Study of the Effect of Curve-Type Vortex Generator Pairs with Perforated and Flat Holes on Airfoil Performance

In order to understand the processes of heat transfer, the investigation studies the flow and thermal properties of flat and curving generators with perforated sheets. The investigation conducts numerical simulations of the third dimension in a channel with two VGs located on the bottom of the wall, and varying the Re number from 3,000 to 27,500. The increase in heat transfer and pressure loss is quantified using the dimensionless parameters Num/Num0, f/f0, and R = ( Num/Num0)/(f/f0).

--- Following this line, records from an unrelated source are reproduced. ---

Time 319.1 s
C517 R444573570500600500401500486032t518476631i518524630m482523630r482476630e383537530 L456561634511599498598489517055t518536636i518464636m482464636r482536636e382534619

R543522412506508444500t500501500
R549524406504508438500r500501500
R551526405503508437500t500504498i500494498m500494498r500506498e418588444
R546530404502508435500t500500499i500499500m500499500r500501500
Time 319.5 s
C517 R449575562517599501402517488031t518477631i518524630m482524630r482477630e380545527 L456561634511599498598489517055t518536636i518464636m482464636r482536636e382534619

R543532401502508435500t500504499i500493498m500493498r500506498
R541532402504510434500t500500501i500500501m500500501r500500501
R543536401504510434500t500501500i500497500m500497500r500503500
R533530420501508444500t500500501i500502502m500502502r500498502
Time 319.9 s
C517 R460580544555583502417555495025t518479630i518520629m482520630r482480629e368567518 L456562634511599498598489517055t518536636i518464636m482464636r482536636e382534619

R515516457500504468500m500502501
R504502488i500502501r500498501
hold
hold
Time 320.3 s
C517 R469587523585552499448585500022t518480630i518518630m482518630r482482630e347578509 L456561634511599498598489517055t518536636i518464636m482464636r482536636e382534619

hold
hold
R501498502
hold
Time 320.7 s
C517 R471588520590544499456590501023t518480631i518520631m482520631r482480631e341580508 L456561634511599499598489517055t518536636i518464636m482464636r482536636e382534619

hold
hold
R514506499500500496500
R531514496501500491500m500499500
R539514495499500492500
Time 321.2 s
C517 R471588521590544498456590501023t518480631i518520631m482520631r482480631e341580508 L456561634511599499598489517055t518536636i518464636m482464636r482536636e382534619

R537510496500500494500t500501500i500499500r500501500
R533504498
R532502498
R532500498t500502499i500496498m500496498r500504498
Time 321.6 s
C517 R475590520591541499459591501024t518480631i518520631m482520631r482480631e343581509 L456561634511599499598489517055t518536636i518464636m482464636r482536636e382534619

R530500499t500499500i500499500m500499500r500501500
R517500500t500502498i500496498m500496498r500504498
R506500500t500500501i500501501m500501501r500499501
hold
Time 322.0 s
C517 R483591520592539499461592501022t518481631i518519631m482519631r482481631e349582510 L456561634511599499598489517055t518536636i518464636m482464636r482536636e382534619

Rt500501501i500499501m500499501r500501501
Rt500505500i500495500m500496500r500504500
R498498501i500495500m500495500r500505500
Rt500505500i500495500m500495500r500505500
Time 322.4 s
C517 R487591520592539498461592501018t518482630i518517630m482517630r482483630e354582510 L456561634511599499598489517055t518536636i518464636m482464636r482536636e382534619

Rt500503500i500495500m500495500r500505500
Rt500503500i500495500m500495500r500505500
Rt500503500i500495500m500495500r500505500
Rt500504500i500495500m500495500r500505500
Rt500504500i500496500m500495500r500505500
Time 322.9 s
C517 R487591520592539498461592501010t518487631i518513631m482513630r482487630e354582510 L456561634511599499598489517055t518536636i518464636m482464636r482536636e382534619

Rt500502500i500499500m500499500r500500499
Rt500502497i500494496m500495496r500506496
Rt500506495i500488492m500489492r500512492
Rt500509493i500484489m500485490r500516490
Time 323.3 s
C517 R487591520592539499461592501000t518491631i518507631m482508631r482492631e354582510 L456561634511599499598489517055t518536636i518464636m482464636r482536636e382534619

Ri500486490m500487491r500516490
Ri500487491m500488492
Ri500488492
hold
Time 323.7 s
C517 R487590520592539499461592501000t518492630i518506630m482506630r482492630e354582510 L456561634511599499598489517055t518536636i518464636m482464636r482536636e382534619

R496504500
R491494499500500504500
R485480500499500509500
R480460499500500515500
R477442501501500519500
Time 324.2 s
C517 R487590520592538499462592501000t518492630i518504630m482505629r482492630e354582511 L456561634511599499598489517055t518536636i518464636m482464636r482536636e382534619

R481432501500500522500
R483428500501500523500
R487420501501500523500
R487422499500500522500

The results demonstrate that VGs with punched holes have a higher Num/ Num0 ratio than VGs without punched holes across all Re values, the greatest difference being observed at Re = 15,000. The coefficient of static friction (f/f0) initially increases rapidly, then reaches a steady state with Re, the highest of which is achieved by the RWP due to its larger area in comparison to the airflow in the P-series of VGs. Curved VGs CRW and CRWH have a greater effect on reducing drag and lowering the f/f0 of the device than flat VGs because of their streamlined configuration. The jet's flow from the perforations facilitates the clearance of still fluids and reduces the pressure differential between before and after the VGs. Also, the hydraulic heat capacity R is more beneficial in a curved VG than in a flat VG because of the enhanced heat transfer and lower wire consumption. The coefficient of thermal efficiency is determined by the combination of the Coulburn's and friction's coefficients, with CRWH having the greatest resistance. When Re is 9,000, a rectangularVG with holes has a higher performance than a counterpart that lacks holes, the maximum difference between the two is 33.2%.